Note: just checks if the table & column exist, and does nothing if they do. does not check if data type, constraints and defaults match.

drop_old_partitions

Purpose: to purge old raw data quarterly per data expiration policy.

Called By: manually by DBA.

drop_old_partitions (
    mastername text,
    cutoffdate date
) retruns BOOLEAN

SELECT drop_old_partitions ( 'reports', '2011-11-01' );
mastername

name of the partition master, e.g. 'reports', 'extensions', etc.

cutoffdate

earliest date of data to retain.

Notes: drop_old_partitions assumes a table_YYYYMMDD naming format.

It requires a lock on the partitioned tables, which generally means shutting down the processors.

Other Administrative Functions

add_old_release

Obsolete; Removed.

add_new_release

Purpose: allows admin users to manually add a release to the releases_raw table.

Called By: admin interface

add_new_release (
    product citext,
    version citext,
    release_channel citext,
    build_id numeric,
    platform citext,
    beta_number integer default NULL,
    repository text default 'release',
    update_products boolean default false,
    ignore_duplicates boolean default false
) returns BOOLEAN

    SELECT add_new_release('WaterWolf','5.0','release',201206271111,'osx');
    SELECT add_new_release('WaterWolf','6.0','beta',201206271198,'osx',2,
            'waterwolf-beta',true);

Notes: validates the contents of the required fields.
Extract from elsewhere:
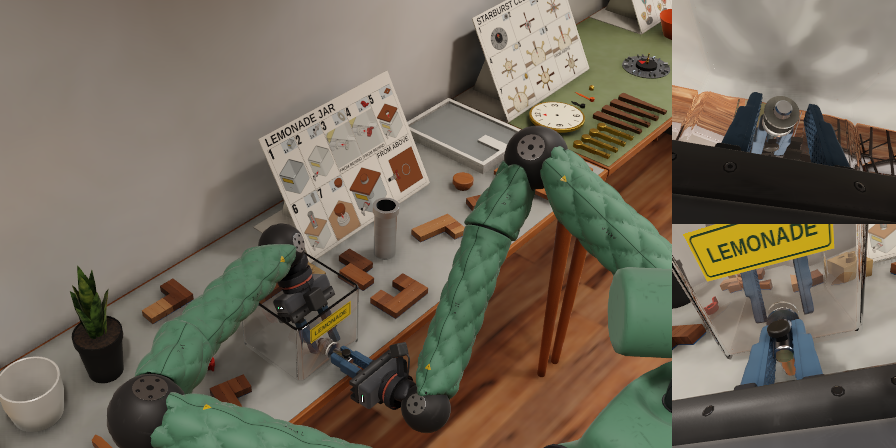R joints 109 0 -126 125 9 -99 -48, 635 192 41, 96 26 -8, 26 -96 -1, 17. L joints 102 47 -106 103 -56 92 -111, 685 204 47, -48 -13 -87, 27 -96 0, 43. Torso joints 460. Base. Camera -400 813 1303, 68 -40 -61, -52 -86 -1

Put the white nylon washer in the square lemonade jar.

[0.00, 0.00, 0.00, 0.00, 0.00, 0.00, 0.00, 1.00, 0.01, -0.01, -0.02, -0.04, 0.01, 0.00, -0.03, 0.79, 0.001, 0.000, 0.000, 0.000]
If update_products=true, will run the update_products hourly job to process the new release into product_versions etc. If ignore_duplicates = true, will simply ignore duplicates instead of erroring on them.

Purpose: let admin users change the featured versions for a specific product.

Called By: admin interface

edit_featured_versions (
    product citext,
    featured_versions LIST of text
) returns BOOLEAN

SELECT edit_featured_versions ( 'Firefox', '15.0a1','14.0a2','13.0b2','12.0' );
SELECT edit_featured_versions ( 'SeaMonkey', '2.9.' );

Notes: completely replaces the list of currently featured versions. Will check that versions featured have not expired. Does not validate product names or version numbers, though.

add_new_product

Purpose: allows adding new products to the database.

Called By: DBA on new product request.

add_new_product (
    prodname text,
    initversion major_version,
    prodid text default null,
    ftpname text default null,
    release_throttle numeric default 1.0
) returns BOOLEAN
prodname

product name, properly cased for display

initversion

first major version number of the product which should appear

prodid

"Product ID" for the product, if available

ftpname

Product name in the FTP release repo, if different from display name

release_throttle

If throttling back the number of release crashes processed, set here

Notes: add_new_product will return FALSE rather than erroring if the product already exists.